I have some strings of roughly 100 characters and I need to detect if each string contains an unicode character. The final purpose is to check if some particular emojis are present, but initially I just want a filter that catches all emojis (as well as potentially other special characters). This method should be fast.
I've seen Python regex matching Unicode properties, but I cannot use any custom packages. I'm using Python 2.7. Thanks!
There is no point is testing 'if a string contains Unicode characters', because all characters in a string are Unicode characters. The Unicode standard encompasses all codepoints that Python supports, including the ASCII range (Unicode codepoints U+0000 through to U+007F).
If you want to test for Emoji code, test for specific ranges, as outlined by the Unicode Emoji class specification:
re.compile( u'[\u231A-\u231B\u2328\u23CF\23E9-\u23F3...\U0001F9C0]', flags=re.UNICODE)
where you'll have to pick and choose what codepoints you consider to be Emoji. I personally would not include U+0023 NUMBER SIGN in that category for example, but apparently the Unicode standard does.
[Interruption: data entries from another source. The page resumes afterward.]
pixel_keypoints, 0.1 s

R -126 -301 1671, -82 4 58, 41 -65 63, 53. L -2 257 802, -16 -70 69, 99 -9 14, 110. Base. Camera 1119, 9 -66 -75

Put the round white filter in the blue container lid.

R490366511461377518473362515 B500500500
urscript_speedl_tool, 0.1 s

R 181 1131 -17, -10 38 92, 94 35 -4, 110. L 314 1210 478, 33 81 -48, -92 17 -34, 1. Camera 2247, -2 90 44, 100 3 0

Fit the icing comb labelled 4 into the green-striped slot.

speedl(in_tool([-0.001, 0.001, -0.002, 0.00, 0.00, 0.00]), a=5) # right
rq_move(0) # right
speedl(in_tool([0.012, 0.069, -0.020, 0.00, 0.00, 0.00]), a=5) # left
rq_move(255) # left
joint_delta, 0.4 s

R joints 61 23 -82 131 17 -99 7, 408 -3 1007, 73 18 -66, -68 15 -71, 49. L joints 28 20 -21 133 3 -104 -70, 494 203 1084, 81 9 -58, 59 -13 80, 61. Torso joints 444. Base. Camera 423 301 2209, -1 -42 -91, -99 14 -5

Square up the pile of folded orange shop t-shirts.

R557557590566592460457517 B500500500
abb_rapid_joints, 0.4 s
Note: To be explicit, the above expression is not complete. There are 209 separate entries in the Emoji category and I didn't feel like writing them all out.
Another note: the above uses a
\Uhhhhhhhh wide Unicode escape sequence; its use is only supported in a regex pattern in Python 3.3 and up, or in a wide (UCS-4) build for earlier versions of Python. For a narrow Python build, you'll have to match on surrogate pairs for codepoints over U+FFFF.